The concept of Social Impact Bonds is so popular in many circles that politicians believe that they can score points when they make SIBs part of their campaign platforms. Winnipeg mayoral candidate Paula Havixbeck pitched SIBs as “a new tool that other countries have had tremendous success with.” The press report didn’t identify which SIBs Havixbeck might have cited as tremendous successes, given that none of the handful of SIB demonstrations has reached any point of financial or program success, though some may in the end do so.
Established politicians have latched on to the concept, too. In Chicago, Mayor Rahm Emanuel announced an ambitious program of social impact bond financing to enroll more children in pre-K classes. The program, to be launched next month, would get 2,600 children into half-day preschool classes over four years. The SIB targets would be met with payments for each pupil who, after pre-K, does not get placed in a special education program ($9,100 per pupil), is deemed ready for kindergarten after pre-K ($2,900), and scores above the national average for third-grade reading ($750).
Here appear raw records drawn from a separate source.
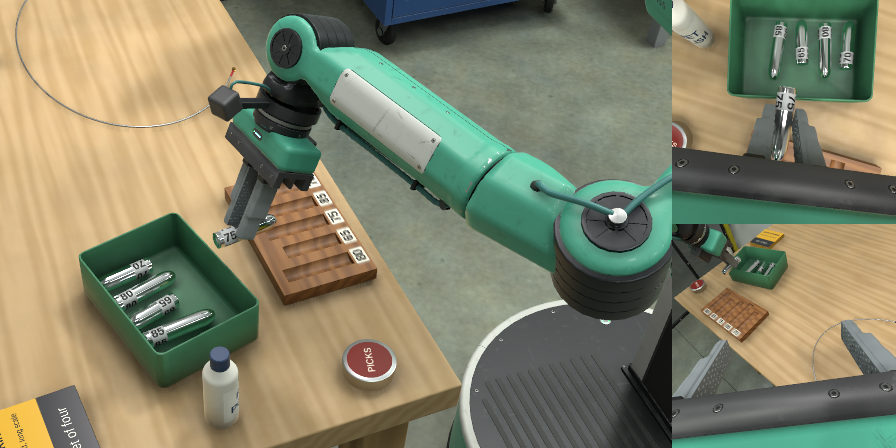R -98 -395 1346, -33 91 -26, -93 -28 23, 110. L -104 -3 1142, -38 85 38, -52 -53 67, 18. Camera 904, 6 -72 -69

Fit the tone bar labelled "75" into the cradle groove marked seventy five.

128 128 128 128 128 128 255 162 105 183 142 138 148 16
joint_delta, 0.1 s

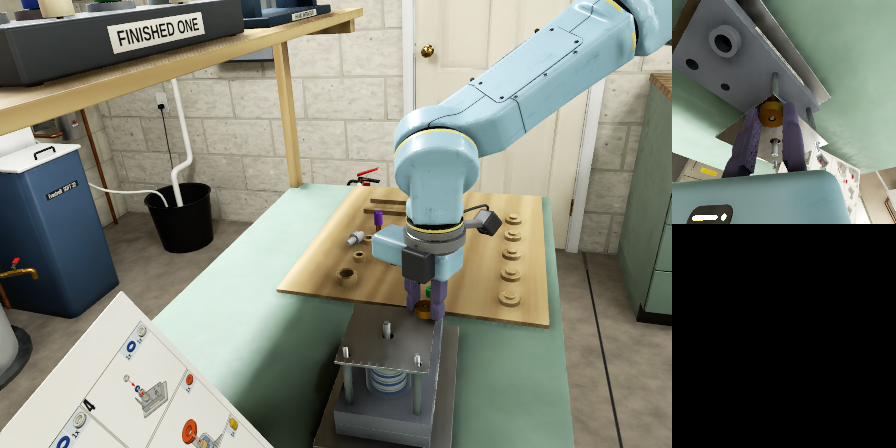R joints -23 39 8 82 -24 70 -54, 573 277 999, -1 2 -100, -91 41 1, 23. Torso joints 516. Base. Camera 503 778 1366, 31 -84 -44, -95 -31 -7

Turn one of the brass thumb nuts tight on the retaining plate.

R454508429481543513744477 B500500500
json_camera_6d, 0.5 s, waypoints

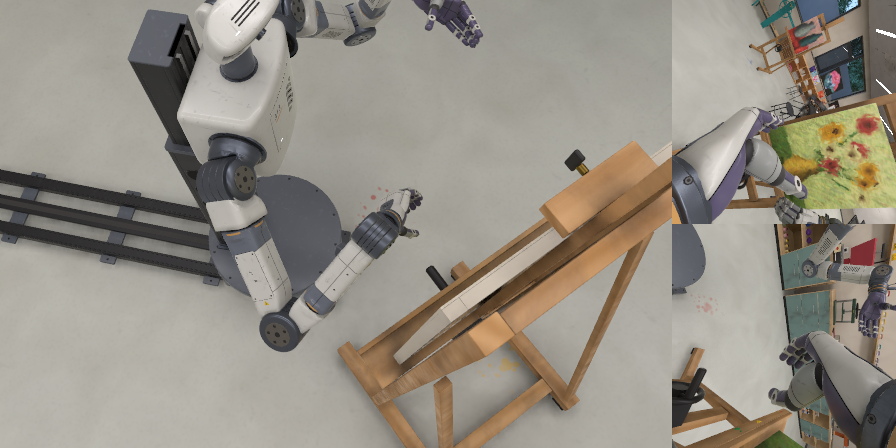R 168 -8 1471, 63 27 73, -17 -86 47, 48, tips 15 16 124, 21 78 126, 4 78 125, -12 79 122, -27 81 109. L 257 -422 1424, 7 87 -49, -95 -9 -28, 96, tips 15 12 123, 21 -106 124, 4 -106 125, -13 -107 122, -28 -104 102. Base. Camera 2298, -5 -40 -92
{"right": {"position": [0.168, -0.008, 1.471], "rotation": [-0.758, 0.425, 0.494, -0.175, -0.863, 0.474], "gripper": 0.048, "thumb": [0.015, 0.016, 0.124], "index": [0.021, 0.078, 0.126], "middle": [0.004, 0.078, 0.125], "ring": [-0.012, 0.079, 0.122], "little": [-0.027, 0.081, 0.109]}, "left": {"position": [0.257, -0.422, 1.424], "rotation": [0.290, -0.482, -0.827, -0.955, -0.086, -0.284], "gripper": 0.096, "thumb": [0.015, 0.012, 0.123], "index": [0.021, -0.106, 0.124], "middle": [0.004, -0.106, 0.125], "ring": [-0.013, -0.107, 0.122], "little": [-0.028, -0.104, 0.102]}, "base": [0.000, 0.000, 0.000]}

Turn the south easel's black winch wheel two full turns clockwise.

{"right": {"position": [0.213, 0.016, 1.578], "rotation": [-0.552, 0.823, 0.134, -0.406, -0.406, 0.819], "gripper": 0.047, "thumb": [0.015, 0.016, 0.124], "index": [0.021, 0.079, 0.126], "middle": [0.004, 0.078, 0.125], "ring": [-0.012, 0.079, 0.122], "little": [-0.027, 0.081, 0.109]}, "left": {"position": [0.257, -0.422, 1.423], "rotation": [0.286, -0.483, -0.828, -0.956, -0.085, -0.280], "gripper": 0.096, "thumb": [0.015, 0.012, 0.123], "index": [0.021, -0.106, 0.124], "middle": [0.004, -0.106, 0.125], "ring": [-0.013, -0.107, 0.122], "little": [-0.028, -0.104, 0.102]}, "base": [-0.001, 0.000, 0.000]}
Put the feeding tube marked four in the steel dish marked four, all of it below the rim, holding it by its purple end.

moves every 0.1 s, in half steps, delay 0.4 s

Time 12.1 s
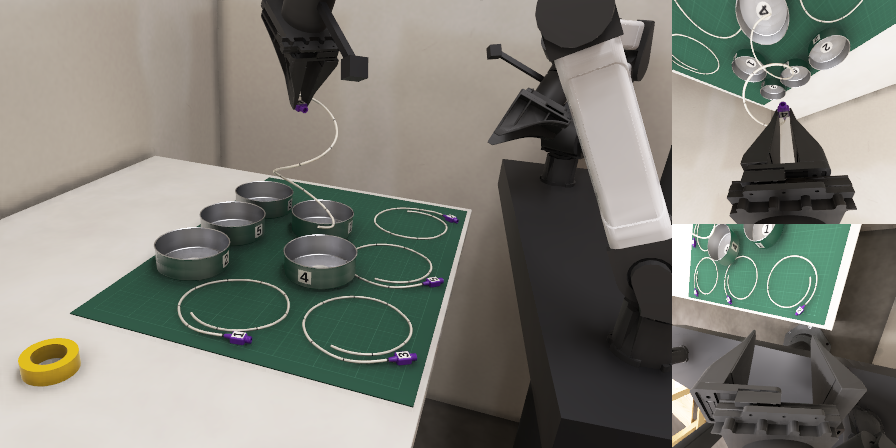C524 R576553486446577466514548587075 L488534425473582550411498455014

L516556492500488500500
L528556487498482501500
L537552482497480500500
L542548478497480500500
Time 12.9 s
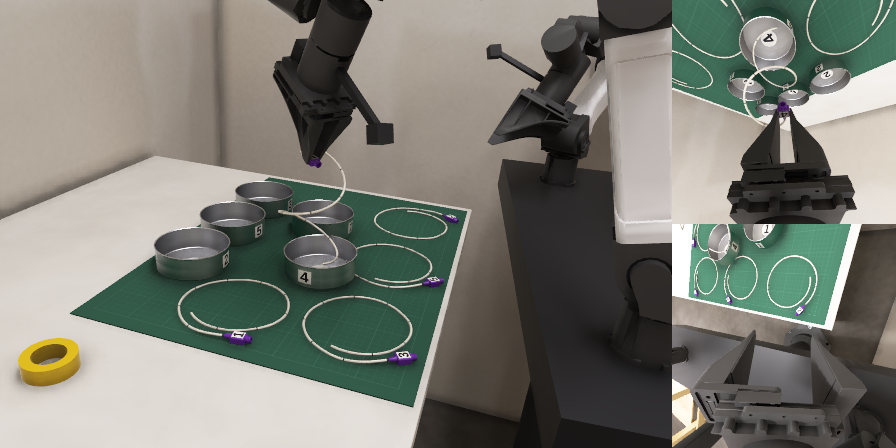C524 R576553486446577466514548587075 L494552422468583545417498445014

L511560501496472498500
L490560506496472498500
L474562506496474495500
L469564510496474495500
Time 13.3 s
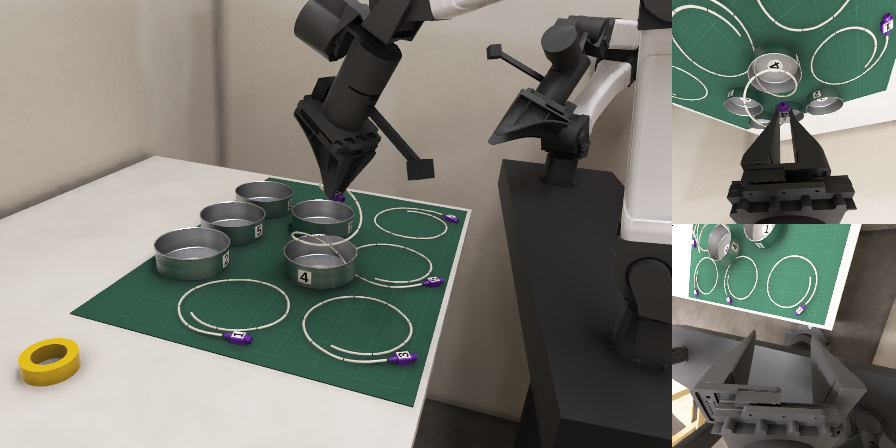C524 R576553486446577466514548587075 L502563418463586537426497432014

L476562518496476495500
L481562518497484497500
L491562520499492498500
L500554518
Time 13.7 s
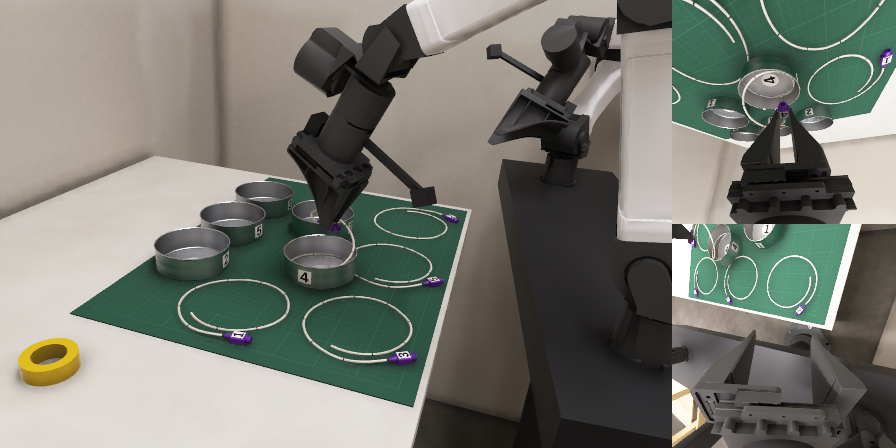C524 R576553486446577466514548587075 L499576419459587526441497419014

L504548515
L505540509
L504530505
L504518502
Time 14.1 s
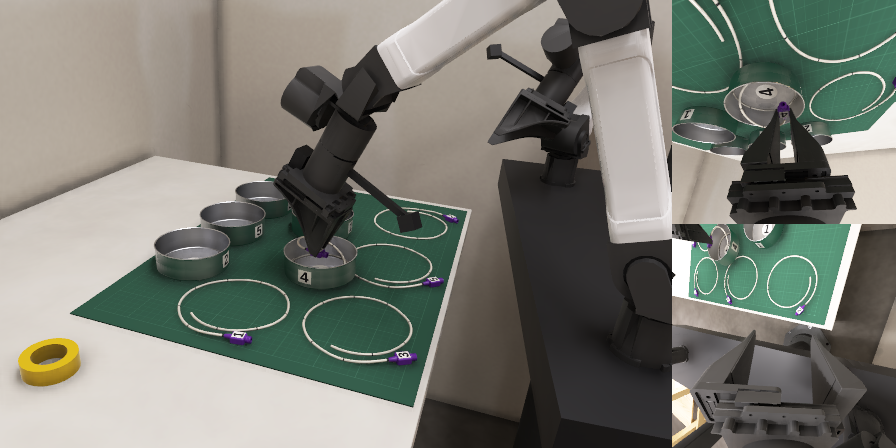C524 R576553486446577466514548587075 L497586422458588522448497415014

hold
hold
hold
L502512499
SIBs are also the cloak of respectability sought by some wealthy investors, or so some SIB pitchers believe. In the Huffington Post’s “Impact” page of contributed articles, Sharon Foulston, who describes herself as “founding a Social Impact Bond to finance a home for single mothers,” a “Business Angel for many years mentoring and investing in entrepreneurs,” and interested in “the mystical world of Tarot,” offers a creative pitch to moneyed people. Pitching her SIB idea to “the second generation of wealth owners, the inheritors of a period of industry and sustained economic growth,” Foulston describes those inheritors of wealth as having reached “a higher level of social conscience, seeking rewards far beyond that which mere money can bring.”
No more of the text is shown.